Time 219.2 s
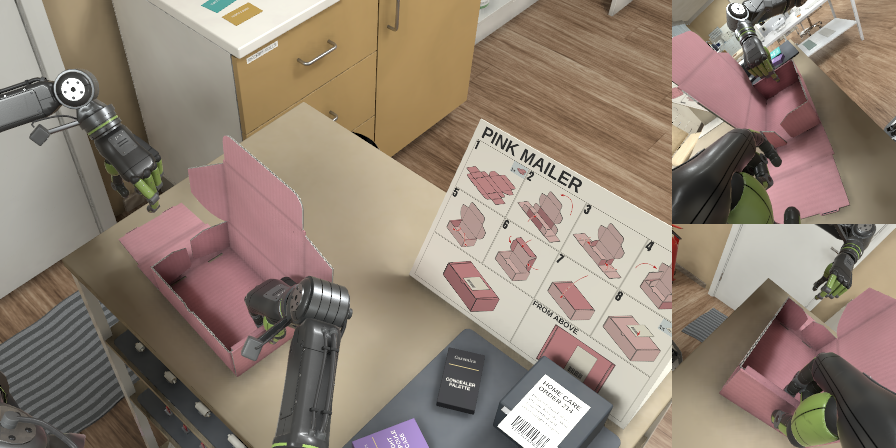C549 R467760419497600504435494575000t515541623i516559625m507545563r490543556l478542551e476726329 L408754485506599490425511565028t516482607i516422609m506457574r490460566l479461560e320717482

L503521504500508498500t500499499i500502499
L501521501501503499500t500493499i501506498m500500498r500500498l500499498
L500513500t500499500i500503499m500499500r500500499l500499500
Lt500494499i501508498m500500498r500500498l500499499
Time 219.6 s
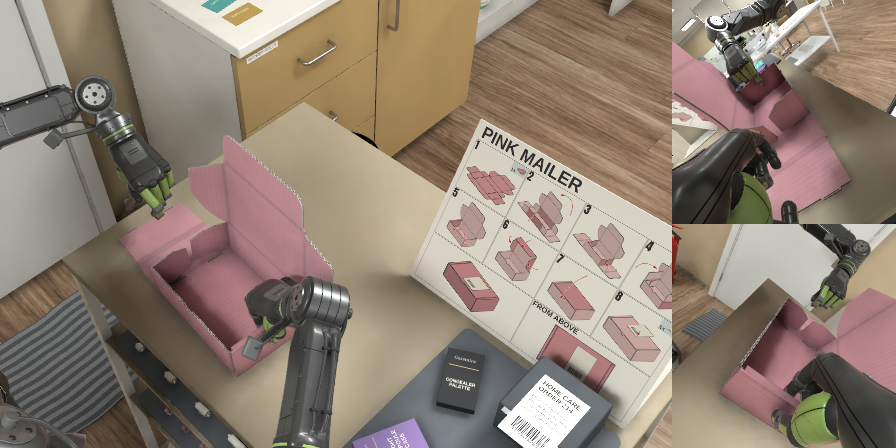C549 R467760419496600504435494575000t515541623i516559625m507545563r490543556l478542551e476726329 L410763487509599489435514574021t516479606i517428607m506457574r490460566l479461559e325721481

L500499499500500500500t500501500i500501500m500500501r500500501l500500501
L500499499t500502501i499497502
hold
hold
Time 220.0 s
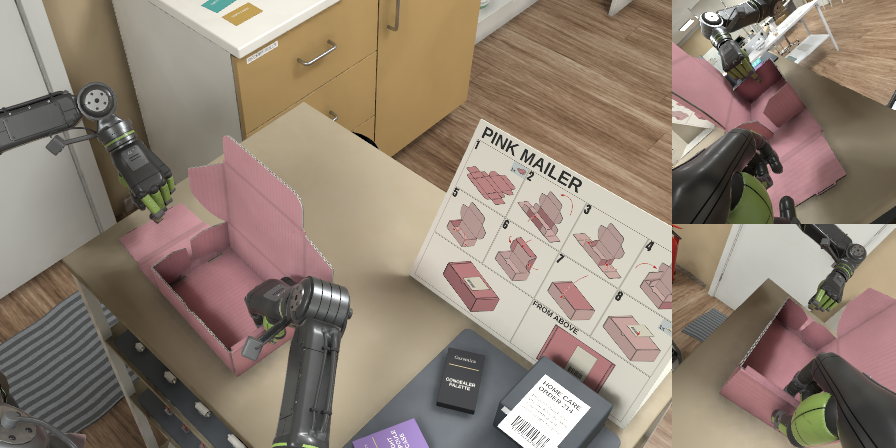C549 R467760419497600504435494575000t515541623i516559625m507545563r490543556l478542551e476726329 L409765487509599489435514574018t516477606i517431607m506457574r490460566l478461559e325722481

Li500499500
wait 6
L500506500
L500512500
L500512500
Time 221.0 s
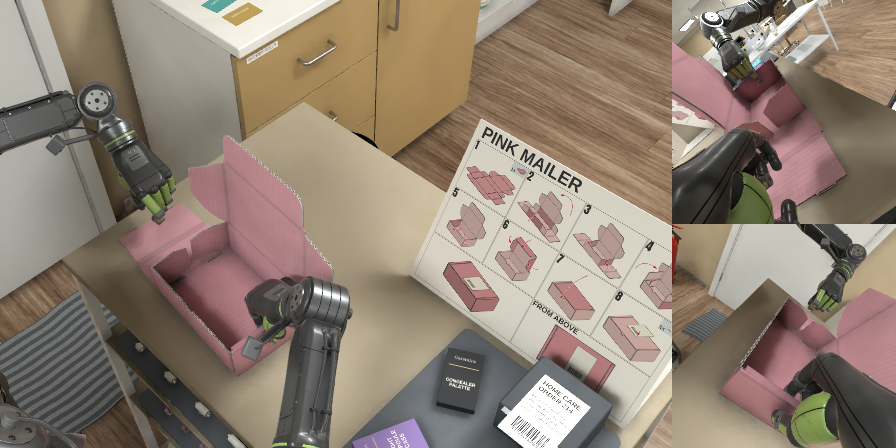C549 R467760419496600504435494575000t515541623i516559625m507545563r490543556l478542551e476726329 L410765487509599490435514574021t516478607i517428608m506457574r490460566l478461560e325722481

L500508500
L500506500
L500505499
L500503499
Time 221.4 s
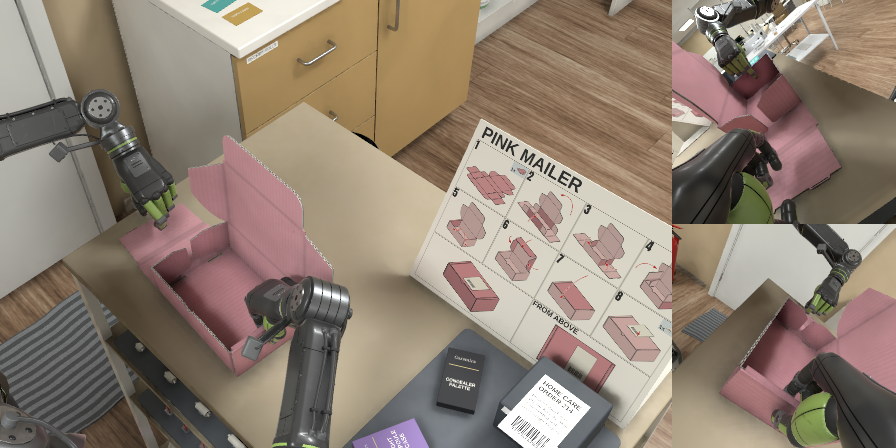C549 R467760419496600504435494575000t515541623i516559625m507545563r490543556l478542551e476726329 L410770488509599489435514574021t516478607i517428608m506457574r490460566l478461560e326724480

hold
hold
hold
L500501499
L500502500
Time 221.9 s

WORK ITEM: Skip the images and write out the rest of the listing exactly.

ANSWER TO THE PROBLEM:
Time 219.2 s
C549 R467760419497600504435494575000t515541623i516559625m507545563r490543556l478542551e476726329 L408754485506599490425511565028t516482607i516422609m506457574r490460566l479461560e320717482

L503521504500508498500t500499499i500502499
L501521501501503499500t500493499i501506498m500500498r500500498l500499498
L500513500t500499500i500503499m500499500r500500499l500499500
Lt500494499i501508498m500500498r500500498l500499499
Time 219.6 s
C549 R467760419496600504435494575000t515541623i516559625m507545563r490543556l478542551e476726329 L410763487509599489435514574021t516479606i517428607m506457574r490460566l479461559e325721481

L500499499500500500500t500501500i500501500m500500501r500500501l500500501
L500499499t500502501i499497502
hold
hold
Time 220.0 s
C549 R467760419497600504435494575000t515541623i516559625m507545563r490543556l478542551e476726329 L409765487509599489435514574018t516477606i517431607m506457574r490460566l478461559e325722481

Li500499500
wait 6
L500506500
L500512500
L500512500
Time 221.0 s
C549 R467760419496600504435494575000t515541623i516559625m507545563r490543556l478542551e476726329 L410765487509599490435514574021t516478607i517428608m506457574r490460566l478461560e325722481

L500508500
L500506500
L500505499
L500503499
Time 221.4 s
C549 R467760419496600504435494575000t515541623i516559625m507545563r490543556l478542551e476726329 L410770488509599489435514574021t516478607i517428608m506457574r490460566l478461560e326724480

hold
hold
hold
L500501499
L500502500
Time 221.9 s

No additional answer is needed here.